Once you have a Box, you pass it as a second argument when adding components to the content pane. Comentários (em inglês)

Struts add space, measured in pixels, between components. To use a strut, you simply add it between the addition of the components that you want spaced apart:

//: c14:Box2.java
// Adding struts.
// <applet code=Box2 width=450 height=300></applet>
import javax.swing.*;
import java.awt.*;
import com.bruceeckel.swing.*;

public class Box2 extends JApplet {
  public void init() {
    Box bv = Box.createVerticalBox();
    for(int i = 0; i < 5; i++) {
      bv.add(new JButton("bv " + i));
      bv.add(Box.createVerticalStrut(i * 10));
    }
    Box bh = Box.createHorizontalBox();
    for(int i = 0; i < 5; i++) {
      bh.add(new JButton("bh " + i));
      bh.add(Box.createHorizontalStrut(i * 10));
    }
    Container cp = getContentPane();
    cp.add(BorderLayout.EAST, bv);
    cp.add(BorderLayout.SOUTH, bh);
  }
  public static void main(String[] args) {
    Console.run(new Box2(), 450, 300);
  }
} ///:~

Struts separate components by a fixed amount, but glue is the opposite; it separates components by as much as possible. Thus it’s more of a “spring” than “glue” (and the design on which this was based was called “springs and struts,” so the choice of the term is a bit mysterious).
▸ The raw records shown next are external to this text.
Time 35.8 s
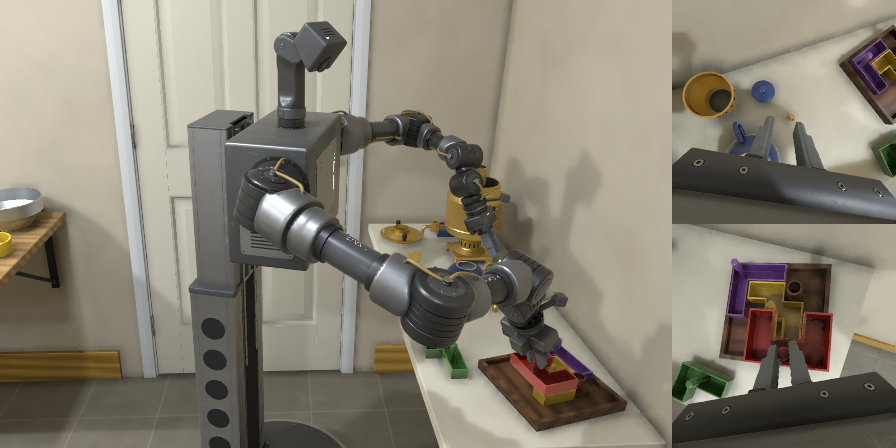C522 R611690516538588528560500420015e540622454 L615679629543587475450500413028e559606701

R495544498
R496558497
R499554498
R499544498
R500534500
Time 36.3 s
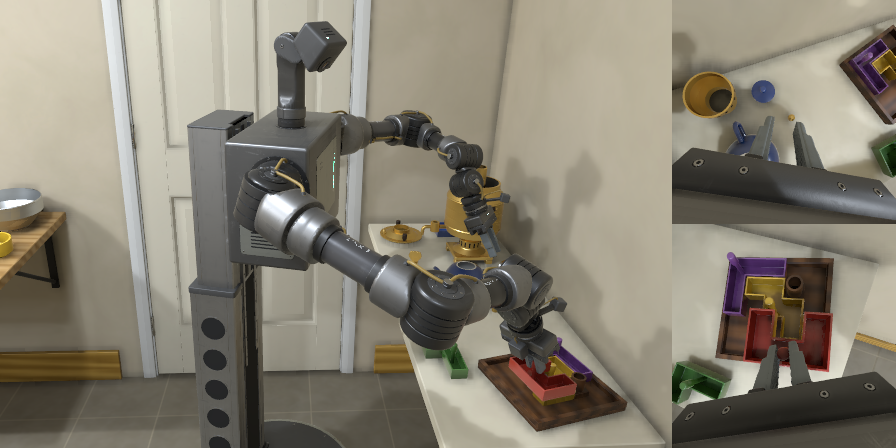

Comentários (em inglês)

//: c14:Box3.java
// Using Glue.
// <applet code=Box3 width=450 height=300></applet>
import javax.swing.*;
import java.awt.*;
import com.bruceeckel.swing.*;

public class Box3 extends JApplet {
  public void init() {
    Box bv = Box.createVerticalBox();
    bv.add(new JLabel("Hello"));
    bv.add(Box.createVerticalGlue());
    bv.add(new JLabel("Applet"));
    bv.add(Box.createVerticalGlue());
    bv.add(new JLabel("World"));
    Box bh = Box.createHorizontalBox();
    bh.add(new JLabel("Hello"));
    bh.add(Box.createHorizontalGlue());
    bh.add(new JLabel("Applet"));
    bh.add(Box.createHorizontalGlue());
    bh.add(new JLabel("World"));
    bv.add(Box.createVerticalGlue());
    bv.add(bh);
    bv.add(Box.createVerticalGlue());
    getContentPane().add(bv);
  }
  public static void main(String[] args) {
    Console.run(new Box3(), 450, 300);
  }
} ///:~

A strut works in one direction, but a rigid area fixes the spacing between components in both directions:

//: c14:Box4.java
// Rigid areas are like pairs of struts.
// <applet code=Box4 width=450 height=300></applet>
import javax.swing.*;
import java.awt.*;
import com.bruceeckel.swing.*;

public class Box4 extends JApplet {
  public void init() {
    Box bv = Box.createVerticalBox();
    bv.add(new JButton("Top"));
    bv.add(Box.createRigidArea(new Dimension(120, 90)));
    bv.add(new JButton("Bottom"));
    Box bh = Box.createHorizontalBox();
    bh.add(new JButton("Left"));
    bh.add(Box.createRigidArea(new Dimension(160, 80)));
    bh.add(new JButton("Right"));
    bv.add(bh);
    getContentPane().add(bv);
  }
  public static void main(String[] args) {
    Console.run(new Box4(), 450, 300);
  }
} ///:~

You should be aware that rigid areas are a bit controversial. Since they use absolute values, some people feel that they cause more trouble than they are worth. Comentários (em inglês)

The best approach?

Swing is powerful; it can get a lot done with a few lines of code. The examples shown in this book are reasonably simple, and for learning purposes it makes sense to write them by hand. You can actually accomplish quite a bit by combining simple layouts. At some point, however, it stops making sense to hand-code GUI forms; it becomes too complicated and is not a good use of your programming time. The Java and Swing designers oriented the language and libraries to support GUI building tools, which have been created for the express purpose of making your programming experience easier. As long as you understand what’s going on with layouts and how to deal with the events (described next), it’s not particularly important that you actually know the details of how to lay out components by hand; let the appropriate tool do that for you (Java is, after all, designed to increase programmer productivity). Comentários (em inglês)

The Swing event model

In the Swing event model, a component can initiate (“fire”) an event. Each type of event is represented by a distinct class. When an event is fired, it is received by one or more “listeners,” which act on that event. Thus, the source of an event and the place where the event is handled can be separate. Since you typically use Swing components as they are, but need to write code that is called when the components receive an event, this is an excellent example of the separation of interface and implementation. Comentários (em inglês)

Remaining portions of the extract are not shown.